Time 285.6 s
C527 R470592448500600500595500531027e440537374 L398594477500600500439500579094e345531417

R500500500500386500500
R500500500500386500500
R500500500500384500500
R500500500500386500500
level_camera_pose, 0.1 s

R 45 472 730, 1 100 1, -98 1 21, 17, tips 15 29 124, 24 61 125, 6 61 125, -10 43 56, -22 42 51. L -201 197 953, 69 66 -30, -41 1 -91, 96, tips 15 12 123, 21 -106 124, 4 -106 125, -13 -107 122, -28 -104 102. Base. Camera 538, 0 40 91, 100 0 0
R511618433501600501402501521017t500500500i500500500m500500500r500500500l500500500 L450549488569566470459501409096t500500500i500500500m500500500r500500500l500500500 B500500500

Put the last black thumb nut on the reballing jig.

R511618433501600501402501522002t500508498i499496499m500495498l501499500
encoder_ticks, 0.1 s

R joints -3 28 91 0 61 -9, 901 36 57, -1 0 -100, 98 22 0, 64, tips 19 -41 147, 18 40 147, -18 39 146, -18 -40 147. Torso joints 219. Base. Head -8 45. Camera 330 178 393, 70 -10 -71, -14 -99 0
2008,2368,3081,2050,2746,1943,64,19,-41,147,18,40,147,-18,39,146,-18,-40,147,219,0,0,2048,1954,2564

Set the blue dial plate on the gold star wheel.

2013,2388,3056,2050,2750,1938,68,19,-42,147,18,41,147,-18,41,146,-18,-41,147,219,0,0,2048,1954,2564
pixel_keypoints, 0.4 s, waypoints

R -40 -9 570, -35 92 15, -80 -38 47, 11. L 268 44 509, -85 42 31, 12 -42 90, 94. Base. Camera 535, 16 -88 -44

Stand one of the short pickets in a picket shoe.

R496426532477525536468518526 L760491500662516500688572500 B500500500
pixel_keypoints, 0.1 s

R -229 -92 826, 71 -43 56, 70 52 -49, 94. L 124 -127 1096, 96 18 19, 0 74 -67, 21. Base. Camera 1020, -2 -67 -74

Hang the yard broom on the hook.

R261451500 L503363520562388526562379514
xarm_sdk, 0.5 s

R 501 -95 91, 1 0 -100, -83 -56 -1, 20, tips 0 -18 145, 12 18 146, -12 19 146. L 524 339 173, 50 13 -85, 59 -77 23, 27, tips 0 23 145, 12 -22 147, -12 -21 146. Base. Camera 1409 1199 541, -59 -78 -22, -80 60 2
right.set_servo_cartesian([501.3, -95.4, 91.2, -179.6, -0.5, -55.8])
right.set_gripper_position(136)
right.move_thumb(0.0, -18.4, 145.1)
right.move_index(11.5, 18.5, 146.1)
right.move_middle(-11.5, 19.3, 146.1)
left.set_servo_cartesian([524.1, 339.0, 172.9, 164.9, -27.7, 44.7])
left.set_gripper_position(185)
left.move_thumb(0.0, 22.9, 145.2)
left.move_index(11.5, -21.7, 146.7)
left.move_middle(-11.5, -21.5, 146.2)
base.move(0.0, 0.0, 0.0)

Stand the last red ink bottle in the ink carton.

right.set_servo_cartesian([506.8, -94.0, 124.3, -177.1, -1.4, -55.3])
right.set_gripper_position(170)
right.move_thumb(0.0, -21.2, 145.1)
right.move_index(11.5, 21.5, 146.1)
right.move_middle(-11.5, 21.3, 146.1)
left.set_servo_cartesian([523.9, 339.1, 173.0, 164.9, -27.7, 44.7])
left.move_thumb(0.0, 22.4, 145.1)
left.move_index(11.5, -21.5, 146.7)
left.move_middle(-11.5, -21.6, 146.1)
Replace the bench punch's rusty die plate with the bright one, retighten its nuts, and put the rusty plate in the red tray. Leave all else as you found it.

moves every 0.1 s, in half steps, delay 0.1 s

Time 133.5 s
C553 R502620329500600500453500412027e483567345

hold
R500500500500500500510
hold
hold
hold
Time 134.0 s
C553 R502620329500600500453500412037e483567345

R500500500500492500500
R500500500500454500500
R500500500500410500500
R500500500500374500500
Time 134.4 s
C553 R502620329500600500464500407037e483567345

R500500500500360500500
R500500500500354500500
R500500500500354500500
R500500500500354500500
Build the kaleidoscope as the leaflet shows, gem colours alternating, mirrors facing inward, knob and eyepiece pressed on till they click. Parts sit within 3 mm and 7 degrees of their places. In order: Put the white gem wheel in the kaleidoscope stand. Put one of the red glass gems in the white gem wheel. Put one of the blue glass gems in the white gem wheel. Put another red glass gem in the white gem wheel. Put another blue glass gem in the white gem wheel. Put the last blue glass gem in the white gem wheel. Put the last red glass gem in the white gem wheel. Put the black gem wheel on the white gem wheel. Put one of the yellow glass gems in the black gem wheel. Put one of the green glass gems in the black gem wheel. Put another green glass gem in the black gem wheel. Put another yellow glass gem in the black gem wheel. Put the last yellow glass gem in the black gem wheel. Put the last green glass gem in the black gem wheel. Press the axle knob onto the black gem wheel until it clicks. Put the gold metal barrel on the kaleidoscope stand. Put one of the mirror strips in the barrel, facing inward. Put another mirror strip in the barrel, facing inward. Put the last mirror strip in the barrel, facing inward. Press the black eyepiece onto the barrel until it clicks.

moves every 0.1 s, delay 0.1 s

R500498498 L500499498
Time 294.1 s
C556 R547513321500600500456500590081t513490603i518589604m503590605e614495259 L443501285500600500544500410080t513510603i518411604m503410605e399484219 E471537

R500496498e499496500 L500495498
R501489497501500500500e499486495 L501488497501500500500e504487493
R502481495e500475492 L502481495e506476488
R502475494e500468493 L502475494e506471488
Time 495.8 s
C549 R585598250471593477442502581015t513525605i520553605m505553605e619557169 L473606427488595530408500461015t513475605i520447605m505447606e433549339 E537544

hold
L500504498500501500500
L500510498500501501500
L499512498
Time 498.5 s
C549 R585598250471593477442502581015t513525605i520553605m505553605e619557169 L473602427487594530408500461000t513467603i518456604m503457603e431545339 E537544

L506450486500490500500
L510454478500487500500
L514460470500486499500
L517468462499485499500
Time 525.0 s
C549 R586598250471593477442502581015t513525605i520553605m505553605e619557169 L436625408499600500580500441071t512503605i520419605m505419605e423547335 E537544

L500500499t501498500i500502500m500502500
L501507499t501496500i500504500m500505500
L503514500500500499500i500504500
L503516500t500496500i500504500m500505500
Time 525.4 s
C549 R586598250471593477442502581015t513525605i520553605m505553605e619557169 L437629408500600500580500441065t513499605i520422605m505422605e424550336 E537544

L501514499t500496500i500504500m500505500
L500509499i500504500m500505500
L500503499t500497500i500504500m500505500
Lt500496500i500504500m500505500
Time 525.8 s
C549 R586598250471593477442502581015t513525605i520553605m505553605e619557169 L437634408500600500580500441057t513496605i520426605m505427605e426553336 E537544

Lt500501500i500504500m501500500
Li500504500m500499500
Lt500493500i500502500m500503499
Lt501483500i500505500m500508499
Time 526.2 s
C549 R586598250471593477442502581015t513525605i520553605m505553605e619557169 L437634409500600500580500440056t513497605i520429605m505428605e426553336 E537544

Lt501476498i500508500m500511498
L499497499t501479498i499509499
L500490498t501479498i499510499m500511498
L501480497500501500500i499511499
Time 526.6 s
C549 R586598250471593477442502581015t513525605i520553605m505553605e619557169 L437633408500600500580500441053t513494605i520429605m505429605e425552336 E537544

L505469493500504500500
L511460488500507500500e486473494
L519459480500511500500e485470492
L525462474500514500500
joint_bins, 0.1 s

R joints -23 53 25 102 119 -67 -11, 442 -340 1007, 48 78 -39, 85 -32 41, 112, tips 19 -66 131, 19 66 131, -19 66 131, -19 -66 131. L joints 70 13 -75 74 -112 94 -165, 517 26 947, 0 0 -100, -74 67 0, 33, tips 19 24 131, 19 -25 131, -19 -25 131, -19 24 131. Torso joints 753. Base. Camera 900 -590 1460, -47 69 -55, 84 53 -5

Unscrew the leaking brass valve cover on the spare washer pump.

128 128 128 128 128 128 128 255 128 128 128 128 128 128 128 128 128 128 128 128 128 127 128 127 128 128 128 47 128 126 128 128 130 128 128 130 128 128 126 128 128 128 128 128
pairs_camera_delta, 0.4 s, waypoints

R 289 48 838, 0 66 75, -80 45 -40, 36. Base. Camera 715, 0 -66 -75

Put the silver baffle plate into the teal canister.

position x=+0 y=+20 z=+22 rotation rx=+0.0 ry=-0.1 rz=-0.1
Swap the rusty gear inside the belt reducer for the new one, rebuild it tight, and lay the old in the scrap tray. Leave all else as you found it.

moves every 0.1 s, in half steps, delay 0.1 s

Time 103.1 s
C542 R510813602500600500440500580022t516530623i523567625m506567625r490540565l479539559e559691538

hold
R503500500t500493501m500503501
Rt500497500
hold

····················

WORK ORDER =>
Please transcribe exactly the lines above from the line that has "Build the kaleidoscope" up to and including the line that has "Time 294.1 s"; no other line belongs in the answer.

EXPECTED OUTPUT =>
Build the kaleidoscope as the leaflet shows, gem colours alternating, mirrors facing inward, knob and eyepiece pressed on till they click. Parts sit within 3 mm and 7 degrees of their places. In order: Put the white gem wheel in the kaleidoscope stand. Put one of the red glass gems in the white gem wheel. Put one of the blue glass gems in the white gem wheel. Put another red glass gem in the white gem wheel. Put another blue glass gem in the white gem wheel. Put the last blue glass gem in the white gem wheel. Put the last red glass gem in the white gem wheel. Put the black gem wheel on the white gem wheel. Put one of the yellow glass gems in the black gem wheel. Put one of the green glass gems in the black gem wheel. Put another green glass gem in the black gem wheel. Put another yellow glass gem in the black gem wheel. Put the last yellow glass gem in the black gem wheel. Put the last green glass gem in the black gem wheel. Press the axle knob onto the black gem wheel until it clicks. Put the gold metal barrel on the kaleidoscope stand. Put one of the mirror strips in the barrel, facing inward. Put another mirror strip in the barrel, facing inward. Put the last mirror strip in the barrel, facing inward. Press the black eyepiece onto the barrel until it clicks.

moves every 0.1 s, delay 0.1 s

R500498498 L500499498
Time 294.1 s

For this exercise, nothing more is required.